Kepala Badan Kebijakan Fiskal (BKF) Kementerian Keuangan (Kemenkeu) Febrio Nathan Kacaribu menambahkan, dampak kenaikan tarif PPN tidak signifikan terhadap inflasi dan daya beli masyarakat.

“Inflasi masih target pemerintah 2 sampai 4 persen sudah termasuk semua harga terpantau saat ini dan kenaikan PPN dari 10 jadi 11 persen. Kami memastikan kebijakan yang sudah direncanakan dengan baik bersama DPR (Dewan Perwakilan Rakyat), dampaknya terhadap masyarakat tetap terjaga,” jelas Febrio.

Ia menyebutkan, ada lima alasan urgensi kenaikan tarif PPN menjadi 11 persen. Pertama, Anggaran Pendapatan dan Belanja Negara (APBN) bekerja sangat keras selama pandemi COVID-19, sehingga perlu tambahan penerimaan untuk menyokong belanja di tahun mendatang. Salah satunya, potensi penerimaan pajak yang bersumber dari PPN.

Kedua, membangun fondasi pajak yang kuat untuk membiayai pembangunan nasional. Ketiga, PPN merupakan pajak yang dampak penyimpangan atau distorsinya paling kecil pada ekonomi dibandingkan jenis pajak lainnya. Keempat, tarif PPN Indonesia berada di bawah rata-rata tarif negara lain. BKF Kemenkeu mencatat, rata-rata tarif PPN global adalah 15 persen. Rata-rata tarif PPN negara-negara yang tergabung dalam Organization for Economic Co-operation and Development (OECD) adalah 19 persen, sementara rata-rata tarif PPN negara BRICS (Brazil, Russia, India, China, dan South Africa) adalah 17 persen.

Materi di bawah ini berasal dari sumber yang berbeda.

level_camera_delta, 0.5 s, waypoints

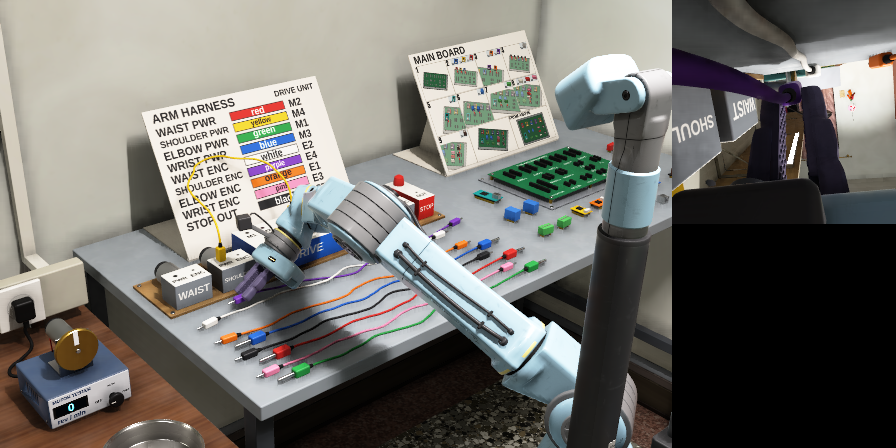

Kelima, kesinambungan penerimaan pajak dan peningkatan rasio pajak untuk mencapai tujuan nasional melalui belanja publik yang semakin efisien, efektif, dan akuntabel.

“Reformasi perpajakan ini tentunya telah dirumuskan secara matang untuk mencapai kesejahteraan masyarakat,” tambah Febrio.